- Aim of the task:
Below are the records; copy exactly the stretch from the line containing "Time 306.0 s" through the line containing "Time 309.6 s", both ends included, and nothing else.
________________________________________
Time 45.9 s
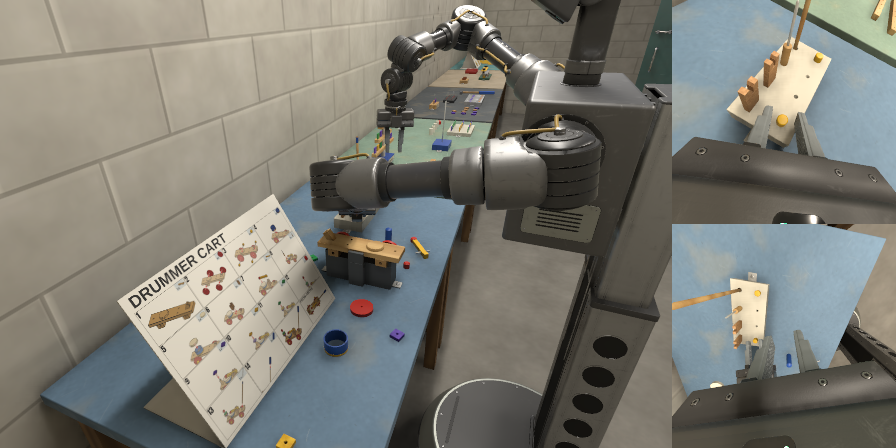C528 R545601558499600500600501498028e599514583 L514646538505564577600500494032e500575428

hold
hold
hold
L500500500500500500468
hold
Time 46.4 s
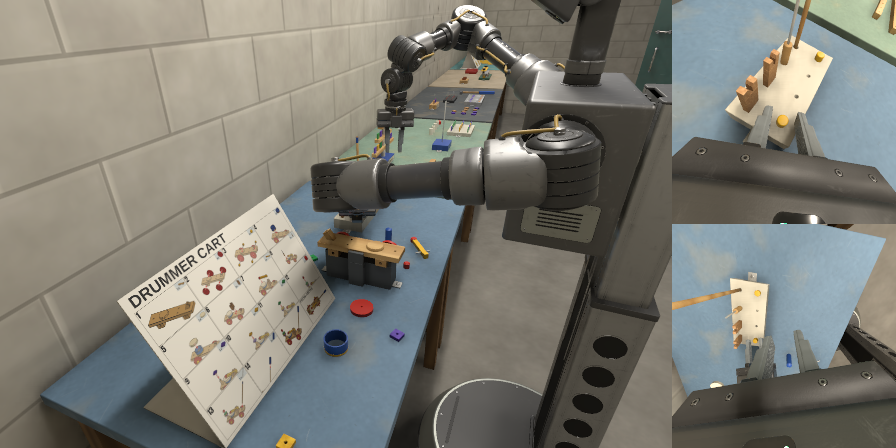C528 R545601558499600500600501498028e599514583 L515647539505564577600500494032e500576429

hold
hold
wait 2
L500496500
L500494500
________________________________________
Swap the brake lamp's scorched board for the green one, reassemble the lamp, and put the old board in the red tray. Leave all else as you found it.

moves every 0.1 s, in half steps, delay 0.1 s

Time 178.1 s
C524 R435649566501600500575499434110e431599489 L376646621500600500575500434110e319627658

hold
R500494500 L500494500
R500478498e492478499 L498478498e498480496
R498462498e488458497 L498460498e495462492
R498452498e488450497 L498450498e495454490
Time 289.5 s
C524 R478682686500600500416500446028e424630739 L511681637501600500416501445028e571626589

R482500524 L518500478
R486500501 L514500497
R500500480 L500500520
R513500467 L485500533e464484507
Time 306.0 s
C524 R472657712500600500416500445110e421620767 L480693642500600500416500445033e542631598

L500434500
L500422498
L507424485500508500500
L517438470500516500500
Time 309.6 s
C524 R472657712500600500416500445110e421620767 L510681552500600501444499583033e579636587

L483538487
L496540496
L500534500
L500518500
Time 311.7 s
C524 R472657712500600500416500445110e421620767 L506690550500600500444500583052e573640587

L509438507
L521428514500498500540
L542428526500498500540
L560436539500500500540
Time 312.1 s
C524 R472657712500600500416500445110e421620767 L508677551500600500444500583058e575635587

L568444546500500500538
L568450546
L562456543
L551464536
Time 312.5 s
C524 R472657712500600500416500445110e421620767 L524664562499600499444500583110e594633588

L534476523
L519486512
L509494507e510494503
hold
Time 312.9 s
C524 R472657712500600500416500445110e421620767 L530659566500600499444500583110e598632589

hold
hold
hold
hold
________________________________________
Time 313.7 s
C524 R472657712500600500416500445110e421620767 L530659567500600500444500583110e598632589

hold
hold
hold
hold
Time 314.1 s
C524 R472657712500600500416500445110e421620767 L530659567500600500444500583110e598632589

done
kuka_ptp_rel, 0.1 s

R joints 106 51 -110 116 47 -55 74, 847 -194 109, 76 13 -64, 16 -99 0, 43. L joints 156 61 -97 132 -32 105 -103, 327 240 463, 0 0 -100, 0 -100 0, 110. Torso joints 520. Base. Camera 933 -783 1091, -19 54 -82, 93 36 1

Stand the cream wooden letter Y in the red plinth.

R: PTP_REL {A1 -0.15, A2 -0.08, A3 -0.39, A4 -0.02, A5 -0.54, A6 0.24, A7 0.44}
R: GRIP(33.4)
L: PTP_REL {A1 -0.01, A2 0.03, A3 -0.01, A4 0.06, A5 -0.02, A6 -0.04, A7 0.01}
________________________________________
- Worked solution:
Time 306.0 s
C524 R472657712500600500416500445110e421620767 L480693642500600500416500445033e542631598

L500434500
L500422498
L507424485500508500500
L517438470500516500500
Time 309.6 s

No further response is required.